Spiritual Direction begins with finding that quiet voice and learning to listen to it—learning to honor it. Then, as we get in touch with that truer self, we learn to dialogue with it and to learn from it. Then, finally, we learn to walk with it as our guide.
Along the way, we meet others who have gone before and charted a path for us. They are our companions on the way. While it is a journey each person must take on his or her own, it is best taken in the companionship of others.
Come. Let’s walk together.
Couple’s Group for affair recovery
In 2007, Sam had an affair. Our world came apart but our marriage survived. We learned a great deal through that experience. We spent several years rebuilding our lives. During that time we worked hard, on ourselves (what we each contributed to the breakdown of our marriage) and on our relationship (what we could do to rebuild from the ashes). We got lots of training, we shed a lot of tears, and we made it work. In the end, we found it was well worth it.
Along the way, we found that being in a group with other couples who were going through something similar was a God-send. Many couples have no one to whom they can turn. They are afraid and ashamed. They fear no one will understand.
Also, many who do share with friends or even pastors too often get facile, knee-jerk “advice:” “Leave the jerk today and don’t look back,” “It’s your duty to stay no matter what,” “Do it for the children,” “Get him back—Find a lover,” “If you’d been a better wife/husband, this never would have happened,” “Everyone cheats, get over it,” etc.
Our Couple’s Groups for Affair Recovery are places where hurting people feel safe, understood, and affirmed. These groups are designed to be a safe harbor within the storm. They are places where honesty is not punished and where easy answers are not offered. You can expect to find support, wisdom, and hope.

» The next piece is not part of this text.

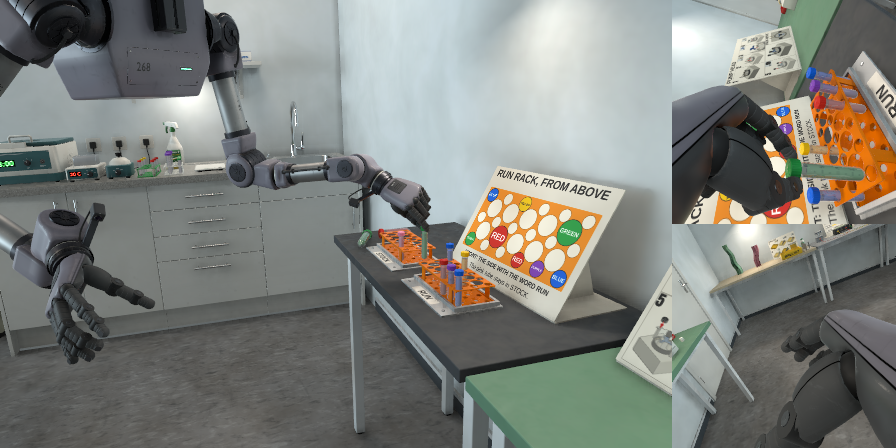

The groups meet for 12-weeks and we have a proven plan for healing hurts and rebuilding your relationship on a new foundation of trust and honesty.
Integrating your faith into your recovery
It should be clear from my biography that spirituality is very important to me. I have been a pastor for most of my life. I still work part-time in a church and I teach History and Theology at a seminary. I try to order my life according the model and teachings of Jesus.
Having said that, I am not naive. I do not think faith and spirituality is THE answer for every challenge. Sometimes there are neuro-chemical imbalances that need to be addressed by competent professionals (M.D.s). Sometimes there are cases of extreme trauma that need to be addressed by specialized techniques such as EMDR (Eye Movement Desensitization and Reprocessing). Sometimes there are very real legal and financial issues that need to be addressed by lawyers. BUT, while I don’t think faith and spirituality is THE answer for every challenge, I DO EMPHATICALLY believe that faith and spirituality are part of the answer for every challenge.
Every 12-Step Recovery program refers the addict to a “higher power.” All of my training and all of my experience affirms that this connection must exist for recovery to work. We simply cannot do it on our own. Trust in a benevolent, powerful, and loving presence in our lives is crucial. As one person said, “Faith for me is not a crutch, it’s an iron lung.”
Faith and spirituality touch on the point where what we know intersects with what we don’t know. It’s the line where our truth meets The Truth. It is a sacred space.
While I operate out of a Christian worldview, I have studied the world’s major religions at Princeton. I am comfortable working with a variety of faith traditions. I am not an evangelist. I will honor your spirituality and work within the context of your value system and worldview.
I will pray with you if you allow me to.
Owning our story and loving ourselves through that process is the bravest thing that we will ever do.